Вступился председатель, но защитник возвестил, что он свои вопросы господину Ракитину кончил. Господин Ракитин сошел со сцены несколько подсаленный. Впечатление от высшего благородства его речи было-таки испорчено, и Фетюкович, провожая его глазами, как бы говорил, указывая публике: «вот, дескать, каковы ваши благородные обвинители!» Помню, не прошло и тут без эпизода со стороны Мити: взбешенный тоном, с каким Ракитин выразился о Грушеньке, он вдруг закричал со своего места: «Бернар!» Когда же председатель, по окончании всего опроса Ракитина, обратился к подсудимому: не желает ли он чего заметить со своей стороны, то Митя зычно крикнул:
— Он у меня, уже у подсудимого, деньги таскал взаймы! Бернар презренный и карьерист, и в бога не верует, преосвященного надул!

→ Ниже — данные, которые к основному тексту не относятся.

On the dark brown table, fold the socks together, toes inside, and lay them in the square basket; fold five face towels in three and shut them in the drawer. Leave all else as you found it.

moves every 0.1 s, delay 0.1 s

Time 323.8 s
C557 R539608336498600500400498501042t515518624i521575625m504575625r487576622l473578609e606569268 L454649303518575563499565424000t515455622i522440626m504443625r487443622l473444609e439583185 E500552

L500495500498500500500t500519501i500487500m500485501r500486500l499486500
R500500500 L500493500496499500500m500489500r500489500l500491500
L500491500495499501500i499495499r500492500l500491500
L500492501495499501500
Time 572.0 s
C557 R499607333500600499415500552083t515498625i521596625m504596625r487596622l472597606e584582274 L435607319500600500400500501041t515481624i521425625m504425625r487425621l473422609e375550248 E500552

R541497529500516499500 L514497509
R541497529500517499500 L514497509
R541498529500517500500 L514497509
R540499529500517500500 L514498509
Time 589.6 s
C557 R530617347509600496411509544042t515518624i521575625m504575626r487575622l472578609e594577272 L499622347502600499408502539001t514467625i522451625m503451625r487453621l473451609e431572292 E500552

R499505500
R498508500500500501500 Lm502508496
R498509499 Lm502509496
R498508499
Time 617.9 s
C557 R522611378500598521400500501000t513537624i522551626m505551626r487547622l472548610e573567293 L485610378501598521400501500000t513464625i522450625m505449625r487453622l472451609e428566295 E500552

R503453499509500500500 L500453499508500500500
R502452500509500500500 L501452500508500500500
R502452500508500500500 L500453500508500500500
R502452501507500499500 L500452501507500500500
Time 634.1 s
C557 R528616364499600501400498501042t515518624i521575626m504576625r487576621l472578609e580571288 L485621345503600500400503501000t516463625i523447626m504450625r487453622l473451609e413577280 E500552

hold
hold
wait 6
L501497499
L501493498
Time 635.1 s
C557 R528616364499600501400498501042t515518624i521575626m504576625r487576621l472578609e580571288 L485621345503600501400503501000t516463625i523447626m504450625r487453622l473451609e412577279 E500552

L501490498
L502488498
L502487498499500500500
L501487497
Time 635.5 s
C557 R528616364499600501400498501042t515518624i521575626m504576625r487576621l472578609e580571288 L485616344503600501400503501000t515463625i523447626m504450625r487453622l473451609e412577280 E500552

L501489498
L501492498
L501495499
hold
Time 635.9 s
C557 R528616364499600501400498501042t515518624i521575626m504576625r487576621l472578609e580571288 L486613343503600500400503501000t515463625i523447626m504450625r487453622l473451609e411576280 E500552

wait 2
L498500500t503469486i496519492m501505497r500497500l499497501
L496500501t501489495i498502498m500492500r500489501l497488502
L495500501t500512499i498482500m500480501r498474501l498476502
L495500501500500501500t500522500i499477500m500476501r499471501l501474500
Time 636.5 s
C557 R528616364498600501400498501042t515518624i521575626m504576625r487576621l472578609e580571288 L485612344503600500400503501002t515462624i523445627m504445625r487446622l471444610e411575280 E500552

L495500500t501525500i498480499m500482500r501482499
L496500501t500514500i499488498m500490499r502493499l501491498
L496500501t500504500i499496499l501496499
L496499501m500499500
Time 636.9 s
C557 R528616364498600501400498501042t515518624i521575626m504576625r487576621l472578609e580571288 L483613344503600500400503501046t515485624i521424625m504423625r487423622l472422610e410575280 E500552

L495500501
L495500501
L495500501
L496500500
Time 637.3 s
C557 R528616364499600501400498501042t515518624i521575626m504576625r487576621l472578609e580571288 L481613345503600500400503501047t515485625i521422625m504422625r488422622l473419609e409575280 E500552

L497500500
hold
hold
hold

Митю, конечно, опять образумили за неистовство выражений, но господин Ракитин был докончен. Не повезло и свидетельству штабс-капитана Снегирева, но уже совсем от другой причины. Он предстал весь изорванный, в грязной одежде, в грязных сапогах, и, несмотря на все предосторожности и предварительную «экспертизу», вдруг оказался совсем пьяненьким. На вопросы об обиде, нанесенной ему Митей, вдруг отказался отвечать.
— Бог с ними-с. Илюшечка не велел. Мне бог там заплатит-с.
— Кто вам не велел говорить? Про кого вы упоминаете?
— Илюшечка, сыночек мой: «Папочка, папочка, как он тебя унизил!» У камушка произнес. Теперь помирает-с…
Штабс-капитан вдруг зарыдал и с размаху бухнулся в ноги председателю. Его поскорее вывели, при смехе публики. Подготовленное прокурором впечатление не состоялось вовсе.